Illustration en juin dernier, avec l’arrestation retentissante d’un médecin-chef de l’armée russe et de son adjoint, qui ont surfacturé l’achat de scanners et d’IRM pour l’armée. Le général et son colonel sont également soupçonnés d’avoir préparé le meurtre d’un témoin gênant, un ancien vice-ministre de la Santé, lui-même poursuivi pour corruption. L’affaire a provoqué une grave pénurie de médicaments dans les hôpitaux militaires, ralentissant l’activité de leurs blocs.

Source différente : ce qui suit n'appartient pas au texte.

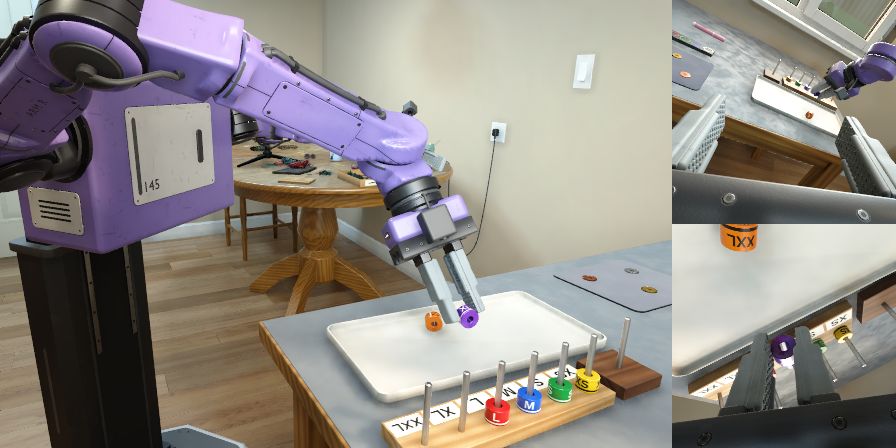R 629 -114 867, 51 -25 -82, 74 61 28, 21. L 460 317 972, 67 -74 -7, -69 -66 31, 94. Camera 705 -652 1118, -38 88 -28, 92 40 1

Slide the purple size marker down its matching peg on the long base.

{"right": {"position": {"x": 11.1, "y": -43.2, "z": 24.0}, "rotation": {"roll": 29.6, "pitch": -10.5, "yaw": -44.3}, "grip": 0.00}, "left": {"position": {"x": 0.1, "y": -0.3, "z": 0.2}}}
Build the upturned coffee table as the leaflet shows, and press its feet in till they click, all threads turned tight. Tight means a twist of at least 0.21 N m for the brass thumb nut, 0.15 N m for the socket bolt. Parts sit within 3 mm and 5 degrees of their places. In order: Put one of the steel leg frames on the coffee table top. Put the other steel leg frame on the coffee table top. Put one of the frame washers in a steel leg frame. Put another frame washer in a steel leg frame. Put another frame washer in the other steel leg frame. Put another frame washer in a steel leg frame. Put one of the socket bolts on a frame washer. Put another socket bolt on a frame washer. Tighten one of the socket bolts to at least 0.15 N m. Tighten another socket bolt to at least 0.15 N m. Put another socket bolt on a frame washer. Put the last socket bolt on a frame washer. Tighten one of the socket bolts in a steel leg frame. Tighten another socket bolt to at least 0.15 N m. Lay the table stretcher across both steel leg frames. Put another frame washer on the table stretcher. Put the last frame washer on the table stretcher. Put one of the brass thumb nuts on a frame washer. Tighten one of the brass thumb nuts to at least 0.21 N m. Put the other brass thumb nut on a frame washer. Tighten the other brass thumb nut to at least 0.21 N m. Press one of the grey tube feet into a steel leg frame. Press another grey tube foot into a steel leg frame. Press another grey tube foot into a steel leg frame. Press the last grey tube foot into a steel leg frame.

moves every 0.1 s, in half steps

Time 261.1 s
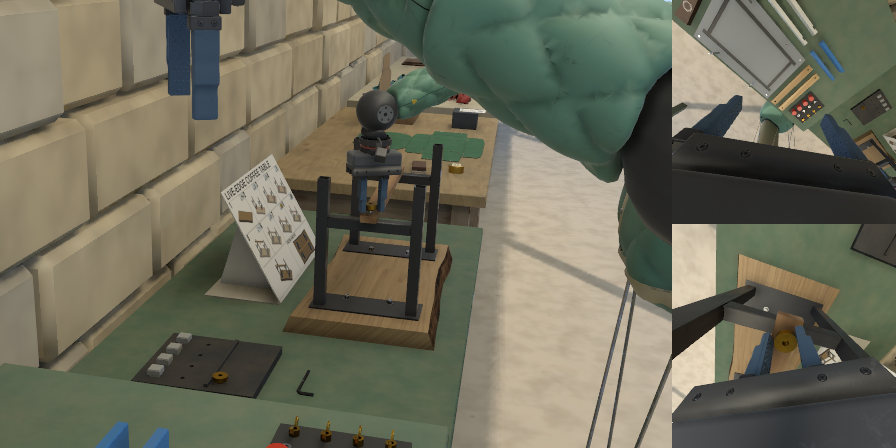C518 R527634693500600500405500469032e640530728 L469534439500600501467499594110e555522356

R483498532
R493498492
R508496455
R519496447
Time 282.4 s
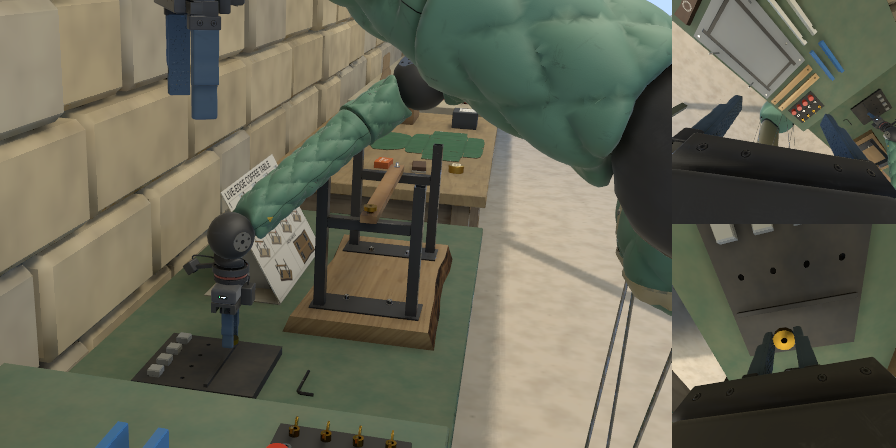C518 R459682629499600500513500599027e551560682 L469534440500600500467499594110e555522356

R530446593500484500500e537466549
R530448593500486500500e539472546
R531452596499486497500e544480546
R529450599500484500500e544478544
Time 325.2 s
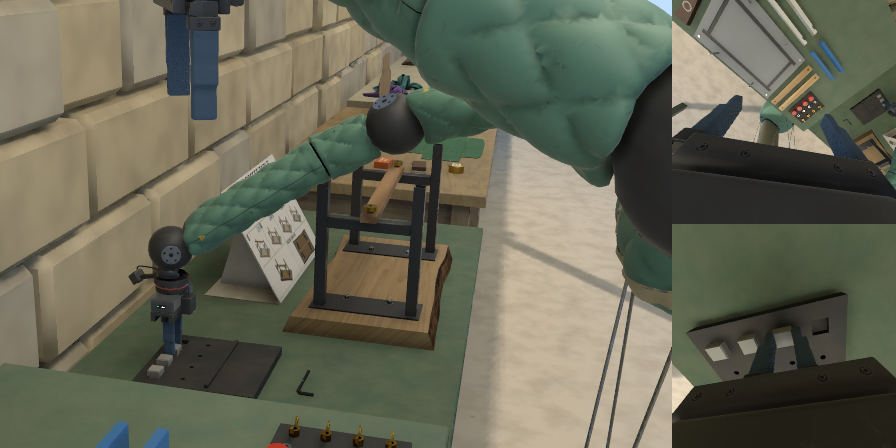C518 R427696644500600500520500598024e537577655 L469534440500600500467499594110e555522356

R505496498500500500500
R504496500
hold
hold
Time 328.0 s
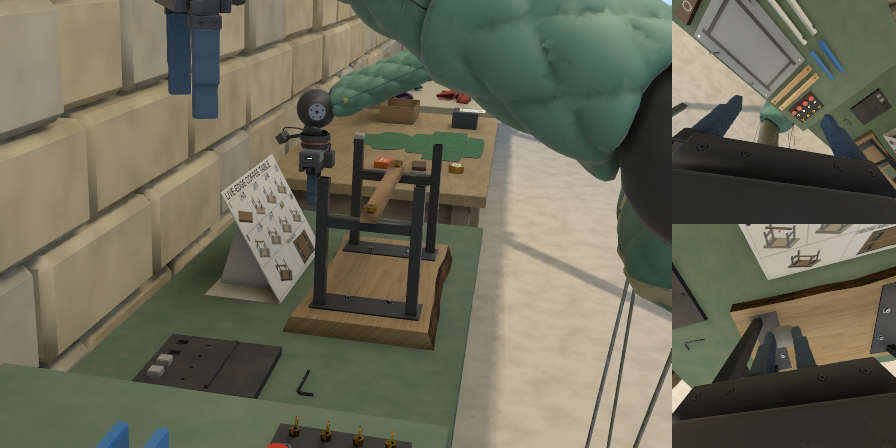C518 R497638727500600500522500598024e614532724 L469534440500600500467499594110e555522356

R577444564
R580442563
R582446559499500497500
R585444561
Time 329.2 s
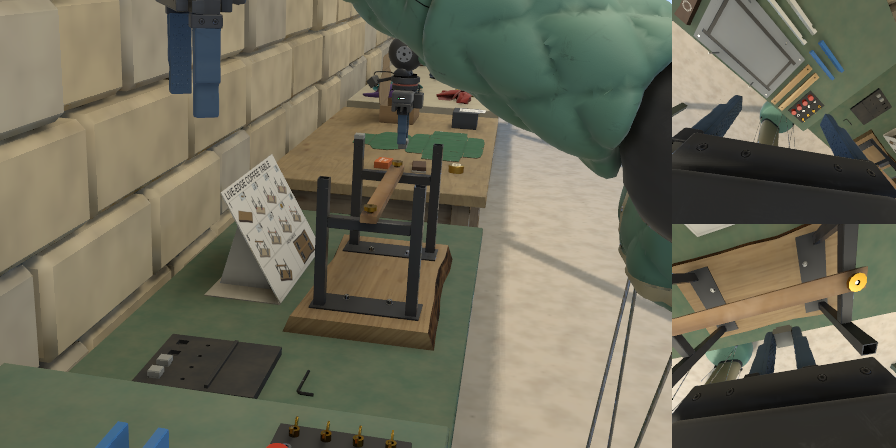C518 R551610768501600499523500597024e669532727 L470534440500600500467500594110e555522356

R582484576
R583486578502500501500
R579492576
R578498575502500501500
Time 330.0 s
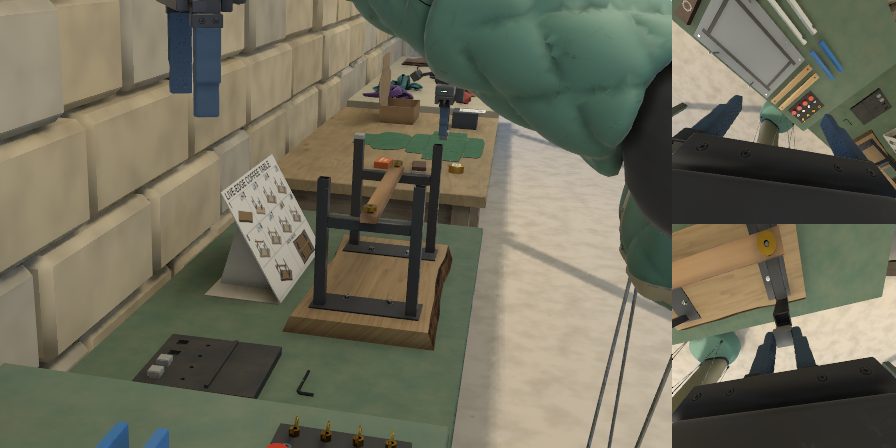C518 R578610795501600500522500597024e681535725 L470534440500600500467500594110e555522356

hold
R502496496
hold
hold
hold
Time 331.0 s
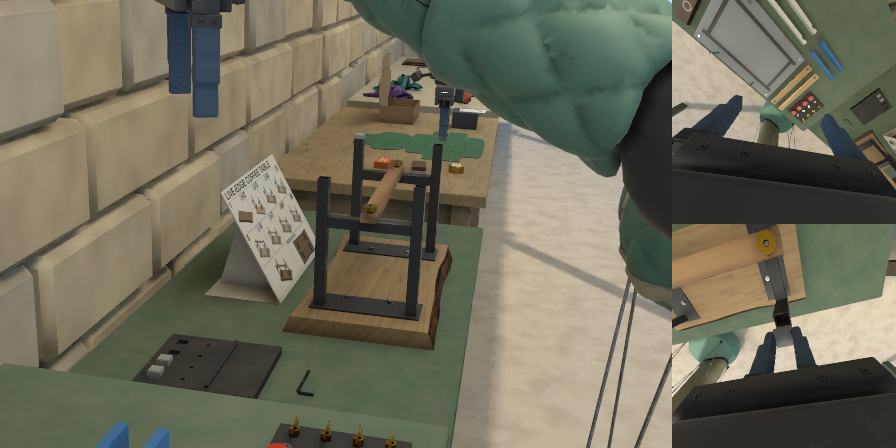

« La médecine, en Russie, c’est du commerce, résume Bruno Gauthier, un dentiste français qui a monté un centre médical il y a dix ans à Moscou. Les patients exigent les dernières technologies. Les médecins, pour s’adapter, vont voir à l’étranger ». La Mecque au plan financier ? « Les Français croient qu’on gagne 4 000 euros par jour ici, c’est faux! Je gagne plus qu’à Paris, mais les charges augmentent, et la vie coûte très chère ». L’évolution des mentalités bouscule la relation médecin-malade. « Grâce à la télévision, observe Sophie Andreoli, les gens commencent à comprendre qu’ils ont des droits face aux médecins qui se croient tout puissants. Ils se lancent dans des procès, qu’ils gagnent souvent ».